While it is possible to connect to volatile sources in Materialize, the system internally tracks the volatility. Upcoming features that rely on deterministic replay, like exactly-once sinks (which are now available in experimental mode), will not support construction atop volatile sources.
Key Change: Debezium Upsert Envelope
We now support Debezium’s upsert envelope, which allows inserts, updates, and deletes to Kafka data streamed to Materialize. The envelope is also compatible with Kafka’s log-compaction feature, and can be useful for users who want to ingest compacted CDC sources in Materialize.
Key Change: Temporal Filters
Temporal Filters have been graduated from experimental feature status. Temporal filters allow you to limit the memory consumption of Materialize by writing views that only retain data from certain time windows. We’re particularly excited about temporal filters because they enable a lot of commonly requested capabilities like sliding and tumbling windows without forcing the user to break out of their SQL workflow. All you really need is SQL, and the ability to refer to time, to make your data run!
Quality-of-life improvements
- COPY FROM copies data into a table using the Postgres COPY protocol
- You can set offsets for Kafka partitions
- Sort NULLs last, to match the default sort order in PostgreSQL
- New operators and functions:
- #> and #>> jsonb operators
- New SQL functions, such as pow, jsonb_agg_object, repeat and encode / decode, to convert binary data to and from several textual representations.
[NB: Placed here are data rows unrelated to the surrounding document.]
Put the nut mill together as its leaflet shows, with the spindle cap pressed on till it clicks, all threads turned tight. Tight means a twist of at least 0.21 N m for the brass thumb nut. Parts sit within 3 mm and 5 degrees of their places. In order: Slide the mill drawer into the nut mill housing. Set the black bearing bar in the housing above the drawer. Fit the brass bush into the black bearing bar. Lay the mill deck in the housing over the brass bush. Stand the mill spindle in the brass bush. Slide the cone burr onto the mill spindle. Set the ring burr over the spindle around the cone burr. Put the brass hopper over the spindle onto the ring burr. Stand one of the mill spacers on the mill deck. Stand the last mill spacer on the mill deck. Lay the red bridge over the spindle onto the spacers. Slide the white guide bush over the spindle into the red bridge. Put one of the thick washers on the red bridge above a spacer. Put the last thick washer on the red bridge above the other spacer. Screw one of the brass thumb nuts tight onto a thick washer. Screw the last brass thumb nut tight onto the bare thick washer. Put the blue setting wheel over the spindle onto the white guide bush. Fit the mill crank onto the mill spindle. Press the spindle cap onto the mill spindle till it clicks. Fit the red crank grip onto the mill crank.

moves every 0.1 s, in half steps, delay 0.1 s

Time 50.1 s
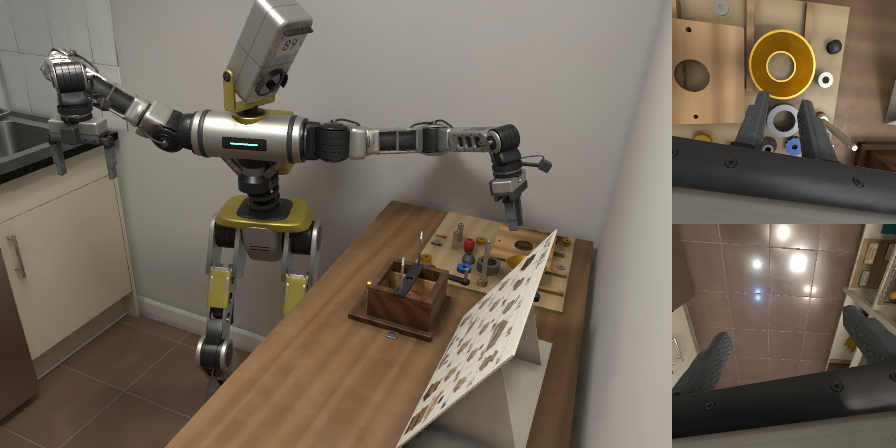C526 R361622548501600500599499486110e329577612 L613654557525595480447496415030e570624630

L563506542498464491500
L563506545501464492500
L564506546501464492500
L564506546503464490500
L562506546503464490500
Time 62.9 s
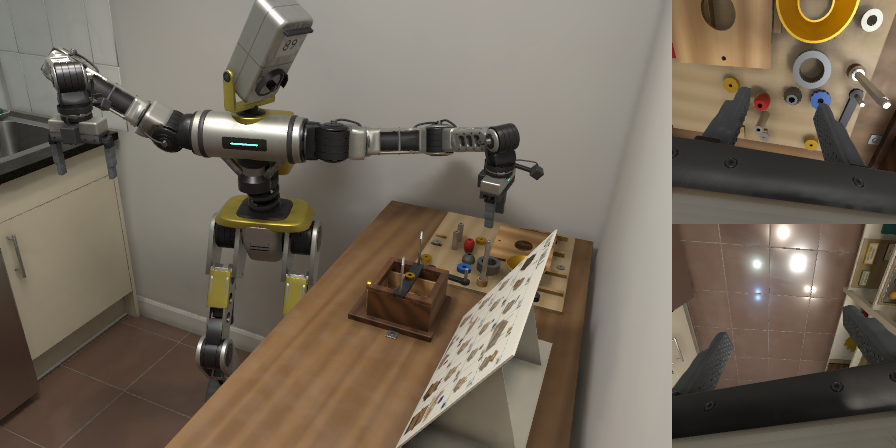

- New SQL functions, trigonometric and cube root operators.
- Equality operators on array data
- Upsert envelope for Debezium sources
- Default logical-compaction-window was changed from 60s to 1ms
- Removed CREATE SINK…AS OF, which did not have sensible behavior after Materialize restarted. We intend to reintroduce this feature with a more formal model of AS OF timestamps.
- round behavior now matches PostgresSQL, in which ties are rounded to the nearest even number, rather than away from zero
- Added default support for encryption-at-rest to Materialize Cloud
- Lots of performance, memory utilization, and usability improvements plus bugfixes!
For the full feed of updates, including upcoming changes, see the Materialize changelog in docs and the Stable Releases. You can install Materialize today here!
Version 0.9 will have additional bug fixes and process improvements in addition to key user-facing features, including decimals and SOC 2 Compliance for Materialize Cloud.